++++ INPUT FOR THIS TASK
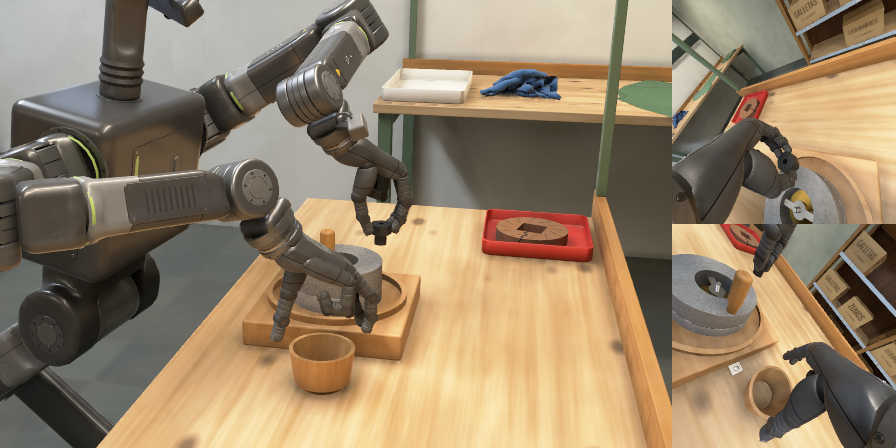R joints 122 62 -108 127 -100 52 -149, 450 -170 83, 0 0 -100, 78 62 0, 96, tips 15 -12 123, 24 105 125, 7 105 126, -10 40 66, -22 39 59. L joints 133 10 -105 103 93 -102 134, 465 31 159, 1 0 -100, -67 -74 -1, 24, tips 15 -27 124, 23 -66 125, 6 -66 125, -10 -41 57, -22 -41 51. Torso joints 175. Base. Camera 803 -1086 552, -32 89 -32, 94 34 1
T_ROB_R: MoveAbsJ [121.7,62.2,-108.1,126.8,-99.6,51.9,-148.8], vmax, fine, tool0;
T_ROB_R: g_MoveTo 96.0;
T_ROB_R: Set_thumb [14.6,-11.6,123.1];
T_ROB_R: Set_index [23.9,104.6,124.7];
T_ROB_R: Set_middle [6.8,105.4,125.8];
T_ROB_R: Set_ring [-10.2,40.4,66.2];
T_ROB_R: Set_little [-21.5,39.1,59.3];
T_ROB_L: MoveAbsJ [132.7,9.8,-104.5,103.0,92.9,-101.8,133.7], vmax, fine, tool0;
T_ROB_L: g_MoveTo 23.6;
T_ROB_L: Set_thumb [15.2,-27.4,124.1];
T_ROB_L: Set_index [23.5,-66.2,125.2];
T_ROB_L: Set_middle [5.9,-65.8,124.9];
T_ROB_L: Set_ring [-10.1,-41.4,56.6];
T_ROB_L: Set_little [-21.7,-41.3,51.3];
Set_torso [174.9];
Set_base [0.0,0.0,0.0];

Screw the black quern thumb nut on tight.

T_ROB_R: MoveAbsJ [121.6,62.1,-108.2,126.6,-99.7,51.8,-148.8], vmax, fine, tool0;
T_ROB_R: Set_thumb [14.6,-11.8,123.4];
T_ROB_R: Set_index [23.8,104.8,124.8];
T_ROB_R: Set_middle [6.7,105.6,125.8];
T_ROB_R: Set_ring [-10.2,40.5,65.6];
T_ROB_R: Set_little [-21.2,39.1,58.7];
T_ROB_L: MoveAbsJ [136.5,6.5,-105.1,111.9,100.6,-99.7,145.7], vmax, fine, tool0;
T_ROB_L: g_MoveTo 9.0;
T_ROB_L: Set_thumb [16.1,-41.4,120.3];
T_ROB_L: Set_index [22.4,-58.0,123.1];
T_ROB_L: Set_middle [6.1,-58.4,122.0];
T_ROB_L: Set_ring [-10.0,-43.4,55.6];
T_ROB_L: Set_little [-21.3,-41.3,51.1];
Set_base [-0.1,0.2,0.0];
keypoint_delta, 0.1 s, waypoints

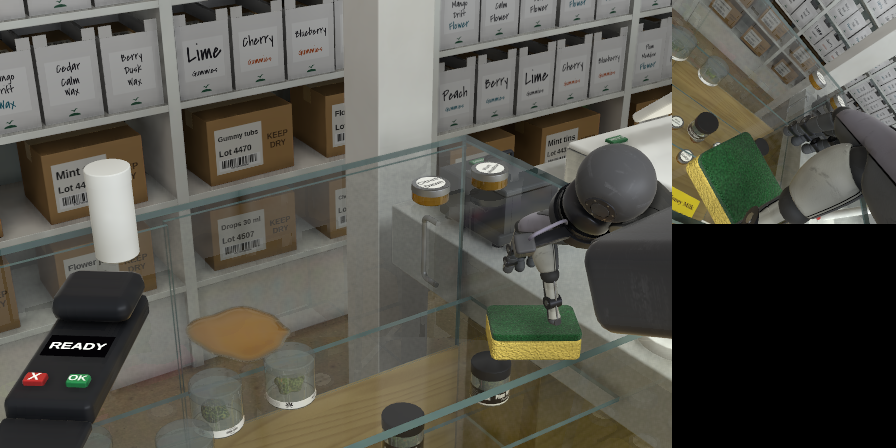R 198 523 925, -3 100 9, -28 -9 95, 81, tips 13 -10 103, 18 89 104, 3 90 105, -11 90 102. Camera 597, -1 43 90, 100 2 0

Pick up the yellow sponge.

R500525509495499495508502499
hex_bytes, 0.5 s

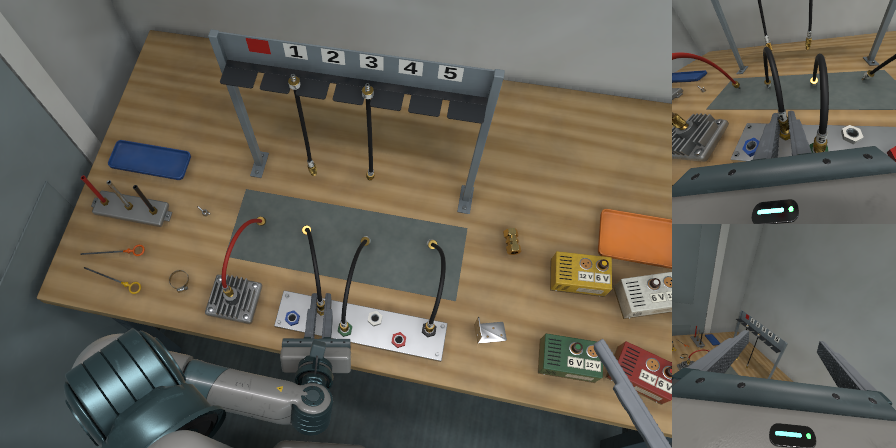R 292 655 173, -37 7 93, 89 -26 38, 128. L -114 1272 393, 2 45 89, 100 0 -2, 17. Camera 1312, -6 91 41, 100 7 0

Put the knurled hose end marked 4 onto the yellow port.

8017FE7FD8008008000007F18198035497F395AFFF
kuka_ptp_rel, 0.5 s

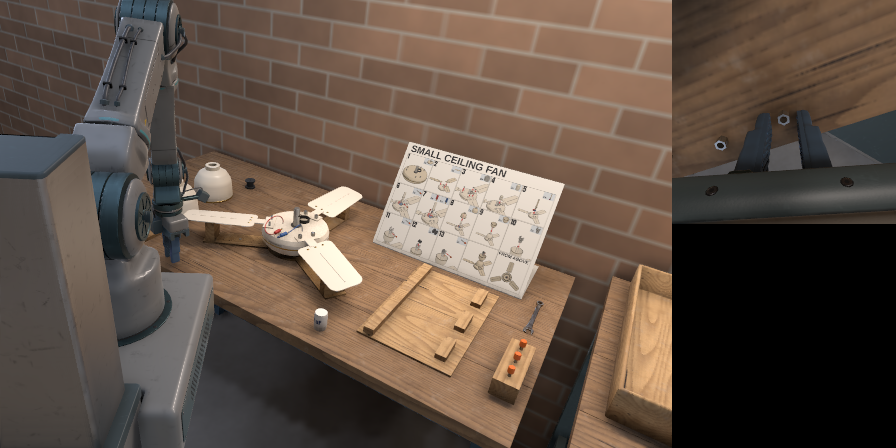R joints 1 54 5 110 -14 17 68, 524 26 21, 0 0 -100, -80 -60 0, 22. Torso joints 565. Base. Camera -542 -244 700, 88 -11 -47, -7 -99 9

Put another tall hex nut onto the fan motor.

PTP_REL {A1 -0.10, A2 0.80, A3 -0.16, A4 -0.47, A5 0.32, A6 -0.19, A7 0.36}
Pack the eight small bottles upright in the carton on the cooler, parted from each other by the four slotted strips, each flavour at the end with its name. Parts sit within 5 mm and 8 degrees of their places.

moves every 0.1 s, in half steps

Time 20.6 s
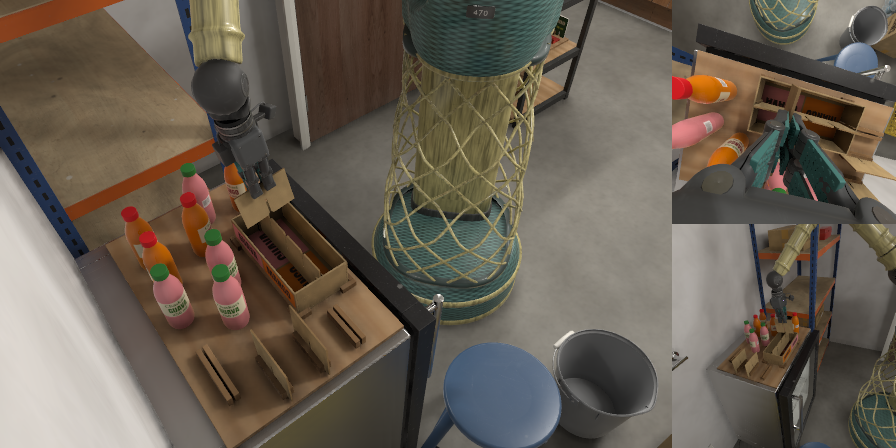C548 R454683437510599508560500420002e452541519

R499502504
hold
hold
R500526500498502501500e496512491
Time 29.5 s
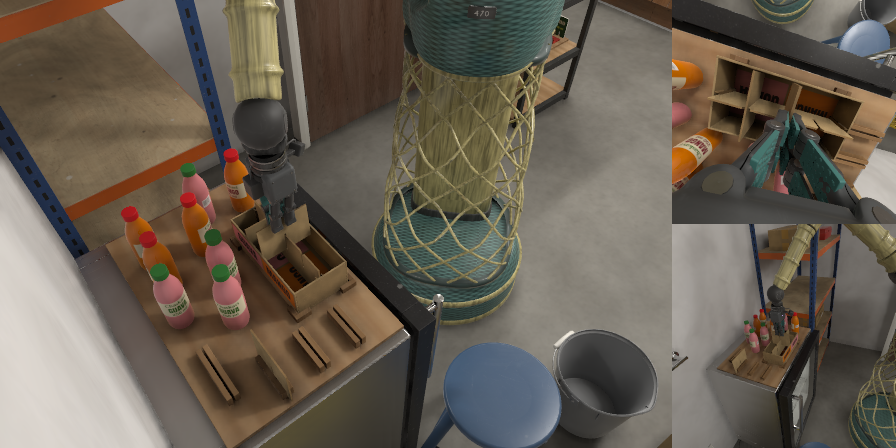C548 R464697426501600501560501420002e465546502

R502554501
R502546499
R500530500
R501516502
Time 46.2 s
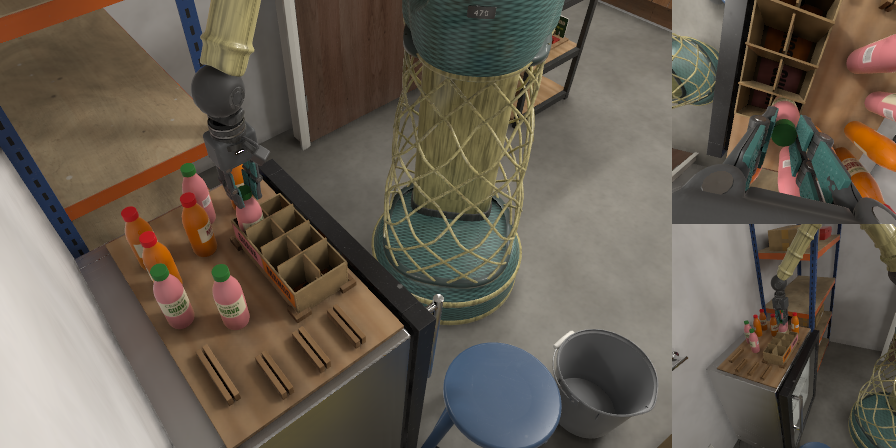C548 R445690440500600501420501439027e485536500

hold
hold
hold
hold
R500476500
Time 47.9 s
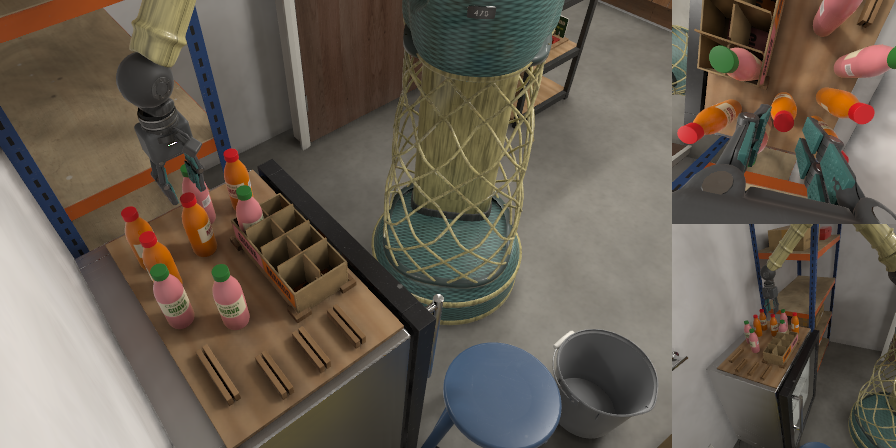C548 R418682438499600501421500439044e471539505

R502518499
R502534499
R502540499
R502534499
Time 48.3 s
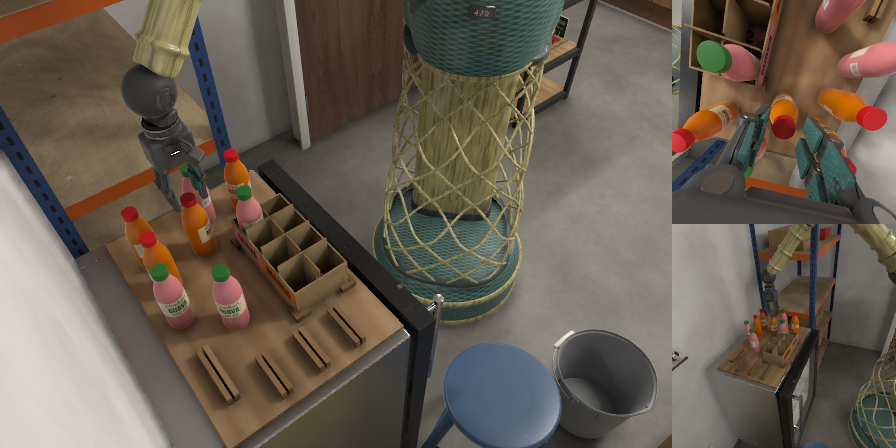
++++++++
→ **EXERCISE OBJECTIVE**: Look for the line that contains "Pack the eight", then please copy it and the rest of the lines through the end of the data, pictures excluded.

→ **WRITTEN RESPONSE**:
Pack the eight small bottles upright in the carton on the cooler, parted from each other by the four slotted strips, each flavour at the end with its name. Parts sit within 5 mm and 8 degrees of their places.

moves every 0.1 s, in half steps

Time 20.6 s
C548 R454683437510599508560500420002e452541519

R499502504
hold
hold
R500526500498502501500e496512491
Time 29.5 s
C548 R464697426501600501560501420002e465546502

R502554501
R502546499
R500530500
R501516502
Time 46.2 s
C548 R445690440500600501420501439027e485536500

hold
hold
hold
hold
R500476500
Time 47.9 s
C548 R418682438499600501421500439044e471539505

R502518499
R502534499
R502540499
R502534499
Time 48.3 s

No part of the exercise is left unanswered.